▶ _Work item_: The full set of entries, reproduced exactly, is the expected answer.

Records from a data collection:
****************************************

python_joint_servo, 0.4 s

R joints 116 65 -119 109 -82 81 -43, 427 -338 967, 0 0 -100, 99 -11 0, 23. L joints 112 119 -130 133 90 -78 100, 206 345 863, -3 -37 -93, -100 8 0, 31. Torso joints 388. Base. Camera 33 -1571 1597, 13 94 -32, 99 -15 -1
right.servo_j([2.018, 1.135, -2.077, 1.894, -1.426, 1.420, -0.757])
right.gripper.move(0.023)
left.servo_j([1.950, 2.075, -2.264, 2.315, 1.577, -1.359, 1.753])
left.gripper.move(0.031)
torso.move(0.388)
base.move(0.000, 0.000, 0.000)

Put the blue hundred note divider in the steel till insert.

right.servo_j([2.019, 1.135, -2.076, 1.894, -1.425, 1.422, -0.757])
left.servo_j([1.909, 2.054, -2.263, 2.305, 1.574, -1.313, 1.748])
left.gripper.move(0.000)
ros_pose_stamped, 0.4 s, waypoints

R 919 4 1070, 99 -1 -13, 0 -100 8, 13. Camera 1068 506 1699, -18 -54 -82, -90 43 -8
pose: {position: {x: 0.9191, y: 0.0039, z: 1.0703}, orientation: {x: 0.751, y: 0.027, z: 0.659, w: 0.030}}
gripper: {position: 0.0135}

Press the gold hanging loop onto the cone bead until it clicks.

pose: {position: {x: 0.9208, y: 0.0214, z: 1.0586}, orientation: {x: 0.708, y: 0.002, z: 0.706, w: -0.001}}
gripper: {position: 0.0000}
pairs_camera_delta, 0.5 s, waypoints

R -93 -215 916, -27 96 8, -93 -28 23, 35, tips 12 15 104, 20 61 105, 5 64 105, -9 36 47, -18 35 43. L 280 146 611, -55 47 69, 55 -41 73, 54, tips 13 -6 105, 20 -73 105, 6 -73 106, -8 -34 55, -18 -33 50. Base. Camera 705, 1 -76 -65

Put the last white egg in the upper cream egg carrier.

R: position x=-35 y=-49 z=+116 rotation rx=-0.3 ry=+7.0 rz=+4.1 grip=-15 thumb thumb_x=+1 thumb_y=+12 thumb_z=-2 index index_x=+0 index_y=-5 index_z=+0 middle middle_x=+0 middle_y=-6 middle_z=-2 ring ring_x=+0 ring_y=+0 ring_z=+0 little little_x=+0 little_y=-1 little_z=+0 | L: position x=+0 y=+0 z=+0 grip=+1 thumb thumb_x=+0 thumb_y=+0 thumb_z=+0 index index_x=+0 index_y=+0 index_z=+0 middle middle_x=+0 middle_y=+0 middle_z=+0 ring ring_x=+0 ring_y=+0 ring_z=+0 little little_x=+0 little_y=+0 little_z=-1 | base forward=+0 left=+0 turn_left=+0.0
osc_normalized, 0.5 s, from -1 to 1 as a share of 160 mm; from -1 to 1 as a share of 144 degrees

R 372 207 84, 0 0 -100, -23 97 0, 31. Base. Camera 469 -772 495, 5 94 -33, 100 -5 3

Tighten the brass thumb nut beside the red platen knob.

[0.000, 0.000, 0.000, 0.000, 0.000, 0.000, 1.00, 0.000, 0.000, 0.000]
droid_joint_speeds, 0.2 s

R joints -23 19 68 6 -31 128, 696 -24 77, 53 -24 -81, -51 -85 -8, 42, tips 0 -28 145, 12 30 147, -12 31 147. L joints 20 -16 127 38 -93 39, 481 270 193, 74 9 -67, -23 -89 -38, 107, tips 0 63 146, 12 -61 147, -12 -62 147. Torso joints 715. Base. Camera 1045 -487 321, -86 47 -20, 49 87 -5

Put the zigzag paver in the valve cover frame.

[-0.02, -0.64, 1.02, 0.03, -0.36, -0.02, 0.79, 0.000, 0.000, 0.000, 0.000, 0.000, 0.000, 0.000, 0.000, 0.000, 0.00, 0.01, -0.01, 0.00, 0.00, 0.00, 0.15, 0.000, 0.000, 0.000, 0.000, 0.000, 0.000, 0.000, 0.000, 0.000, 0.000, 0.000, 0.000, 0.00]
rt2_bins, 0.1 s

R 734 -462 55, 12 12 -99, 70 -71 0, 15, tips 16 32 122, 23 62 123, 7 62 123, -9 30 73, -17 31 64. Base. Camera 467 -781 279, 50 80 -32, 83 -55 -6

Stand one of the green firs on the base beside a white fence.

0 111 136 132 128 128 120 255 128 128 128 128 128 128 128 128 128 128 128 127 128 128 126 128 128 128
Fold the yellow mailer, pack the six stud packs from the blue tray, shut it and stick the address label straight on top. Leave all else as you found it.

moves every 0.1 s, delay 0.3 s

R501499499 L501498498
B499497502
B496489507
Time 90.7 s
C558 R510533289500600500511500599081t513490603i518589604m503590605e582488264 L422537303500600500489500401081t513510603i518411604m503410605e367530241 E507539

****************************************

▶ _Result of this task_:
python_joint_servo, 0.4 s

R joints 116 65 -119 109 -82 81 -43, 427 -338 967, 0 0 -100, 99 -11 0, 23. L joints 112 119 -130 133 90 -78 100, 206 345 863, -3 -37 -93, -100 8 0, 31. Torso joints 388. Base. Camera 33 -1571 1597, 13 94 -32, 99 -15 -1
right.servo_j([2.018, 1.135, -2.077, 1.894, -1.426, 1.420, -0.757])
right.gripper.move(0.023)
left.servo_j([1.950, 2.075, -2.264, 2.315, 1.577, -1.359, 1.753])
left.gripper.move(0.031)
torso.move(0.388)
base.move(0.000, 0.000, 0.000)

Put the blue hundred note divider in the steel till insert.

right.servo_j([2.019, 1.135, -2.076, 1.894, -1.425, 1.422, -0.757])
left.servo_j([1.909, 2.054, -2.263, 2.305, 1.574, -1.313, 1.748])
left.gripper.move(0.000)
ros_pose_stamped, 0.4 s, waypoints

R 919 4 1070, 99 -1 -13, 0 -100 8, 13. Camera 1068 506 1699, -18 -54 -82, -90 43 -8
pose: {position: {x: 0.9191, y: 0.0039, z: 1.0703}, orientation: {x: 0.751, y: 0.027, z: 0.659, w: 0.030}}
gripper: {position: 0.0135}

Press the gold hanging loop onto the cone bead until it clicks.

pose: {position: {x: 0.9208, y: 0.0214, z: 1.0586}, orientation: {x: 0.708, y: 0.002, z: 0.706, w: -0.001}}
gripper: {position: 0.0000}
pairs_camera_delta, 0.5 s, waypoints

R -93 -215 916, -27 96 8, -93 -28 23, 35, tips 12 15 104, 20 61 105, 5 64 105, -9 36 47, -18 35 43. L 280 146 611, -55 47 69, 55 -41 73, 54, tips 13 -6 105, 20 -73 105, 6 -73 106, -8 -34 55, -18 -33 50. Base. Camera 705, 1 -76 -65

Put the last white egg in the upper cream egg carrier.

R: position x=-35 y=-49 z=+116 rotation rx=-0.3 ry=+7.0 rz=+4.1 grip=-15 thumb thumb_x=+1 thumb_y=+12 thumb_z=-2 index index_x=+0 index_y=-5 index_z=+0 middle middle_x=+0 middle_y=-6 middle_z=-2 ring ring_x=+0 ring_y=+0 ring_z=+0 little little_x=+0 little_y=-1 little_z=+0 | L: position x=+0 y=+0 z=+0 grip=+1 thumb thumb_x=+0 thumb_y=+0 thumb_z=+0 index index_x=+0 index_y=+0 index_z=+0 middle middle_x=+0 middle_y=+0 middle_z=+0 ring ring_x=+0 ring_y=+0 ring_z=+0 little little_x=+0 little_y=+0 little_z=-1 | base forward=+0 left=+0 turn_left=+0.0
osc_normalized, 0.5 s, from -1 to 1 as a share of 160 mm; from -1 to 1 as a share of 144 degrees

R 372 207 84, 0 0 -100, -23 97 0, 31. Base. Camera 469 -772 495, 5 94 -33, 100 -5 3

Tighten the brass thumb nut beside the red platen knob.

[0.000, 0.000, 0.000, 0.000, 0.000, 0.000, 1.00, 0.000, 0.000, 0.000]
droid_joint_speeds, 0.2 s

R joints -23 19 68 6 -31 128, 696 -24 77, 53 -24 -81, -51 -85 -8, 42, tips 0 -28 145, 12 30 147, -12 31 147. L joints 20 -16 127 38 -93 39, 481 270 193, 74 9 -67, -23 -89 -38, 107, tips 0 63 146, 12 -61 147, -12 -62 147. Torso joints 715. Base. Camera 1045 -487 321, -86 47 -20, 49 87 -5

Put the zigzag paver in the valve cover frame.

[-0.02, -0.64, 1.02, 0.03, -0.36, -0.02, 0.79, 0.000, 0.000, 0.000, 0.000, 0.000, 0.000, 0.000, 0.000, 0.000, 0.00, 0.01, -0.01, 0.00, 0.00, 0.00, 0.15, 0.000, 0.000, 0.000, 0.000, 0.000, 0.000, 0.000, 0.000, 0.000, 0.000, 0.000, 0.000, 0.00]
rt2_bins, 0.1 s

R 734 -462 55, 12 12 -99, 70 -71 0, 15, tips 16 32 122, 23 62 123, 7 62 123, -9 30 73, -17 31 64. Base. Camera 467 -781 279, 50 80 -32, 83 -55 -6

Stand one of the green firs on the base beside a white fence.

0 111 136 132 128 128 120 255 128 128 128 128 128 128 128 128 128 128 128 127 128 128 126 128 128 128
Fold the yellow mailer, pack the six stud packs from the blue tray, shut it and stick the address label straight on top. Leave all else as you found it.

moves every 0.1 s, delay 0.3 s

R501499499 L501498498
B499497502
B496489507
Time 90.7 s
C558 R510533289500600500511500599081t513490603i518589604m503590605e582488264 L422537303500600500489500401081t513510603i518411604m503410605e367530241 E507539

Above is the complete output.